Мой зам переменился в лице. Только что его жирная физиономия отражала смирение домашнего кота, покорно принимающего заслуженную трепку за съеденную хозяйскую канарейку. Теперь он по- настоящему встревожился.
— А кто? Кто? — Он стал заискивающе заглядывать мне в глаза.
Я сказал, кто.
— Побочный сын, что ли? — с трусливой ухмылочкой переспросил Мосин. — Этот вроде… как его?

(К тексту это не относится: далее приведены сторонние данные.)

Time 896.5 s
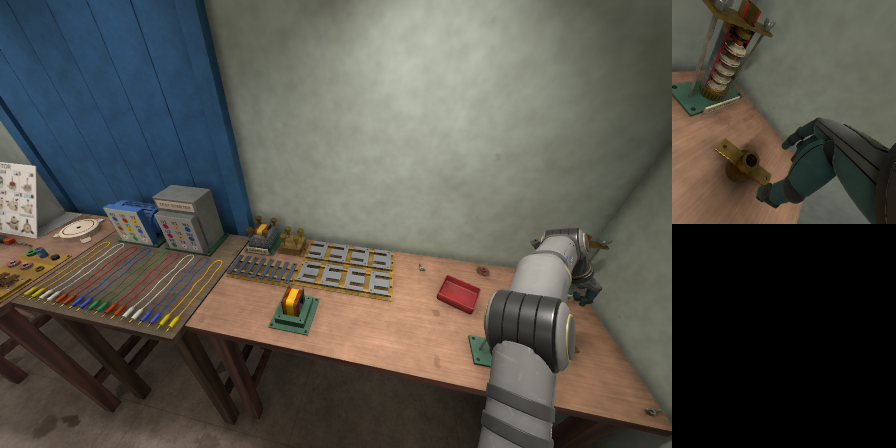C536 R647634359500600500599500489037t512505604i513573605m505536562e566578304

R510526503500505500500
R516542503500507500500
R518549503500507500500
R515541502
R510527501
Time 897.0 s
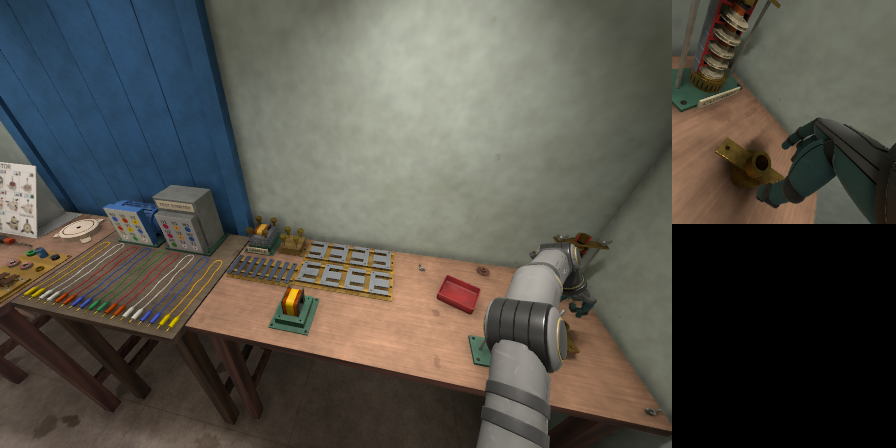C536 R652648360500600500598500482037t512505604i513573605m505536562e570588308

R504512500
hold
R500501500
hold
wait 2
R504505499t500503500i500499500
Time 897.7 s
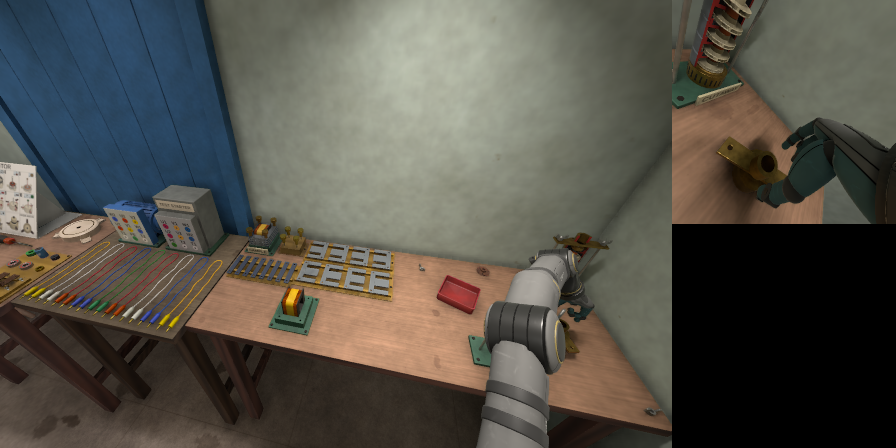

Кириленко. А тот Дроздов.
Я поискал глазами тяжелый предмет, чтобы запустить в голову непонятливому ублюдку.
— «Кириченко» — это кликуха была его, дубина! Он же фискал, у них у многих по два имени.
— Так Дроздов уже в курсе, что мы?… — быстро спросил меня Мосин.
— Не знаю, — мрачно произнес я. — Может, конечно, Голубев ему и не скажет. Авось побоится Президента. Но генерал сам не дурак, в конце концов догадается…
— И что же тогда делать? — весь как-то подобрался сокол номер два. — Чтой-то мне не хочется попадать ему под руку. Да и вам, хозяин…
Проклятая Моська таким образом напоминала мне, что хоть меня и не было в ту ночь в Лефортово, но начальник-то все равно я. Вспомнил, вонючка. Когда был за старшего в ту ночь, не вспоминал. Толстая хитрая гнида.
— Молись, чтобы Дроздов не узнал, — проговорил я. — И не просто молись, предупреди людишек. Голубев, допустим, и смолчит, но этот комдив сам будет землю рыть. Завтра на похоронах сынули проследи за ним. Без шума. И если что…
— То что? — с надеждой поинтересовался Мосин. Он, наверное, надеялся, что я выдам ему устную (а лучше письменную) директиву пришить командующего Таманской дивизией. Жди-ка. Я еще не самоубийца такие приказы даже устно отдавать.
— То ничего, — ответил я кратко. — Доложишь мне.
— Будет исполнено! — сказал Мосин четко и, как мне показалось, несколько разочарованно. Чувство самосохранения у него работало так, как надо. Убили сына, значит, надо пристукнуть и папу. Только этот папа сам кого хочешь на кусочки распилит. В Афгане он целые деревни под корень сводил. Ему толстые мосинские щечки на один чих.
— И вот еще что, — добавил я. — Ты в своем рапорте не указал, как вы вышли на парня. У тебя там только про оперативные данные. Кто вам его сдал, ну-ка?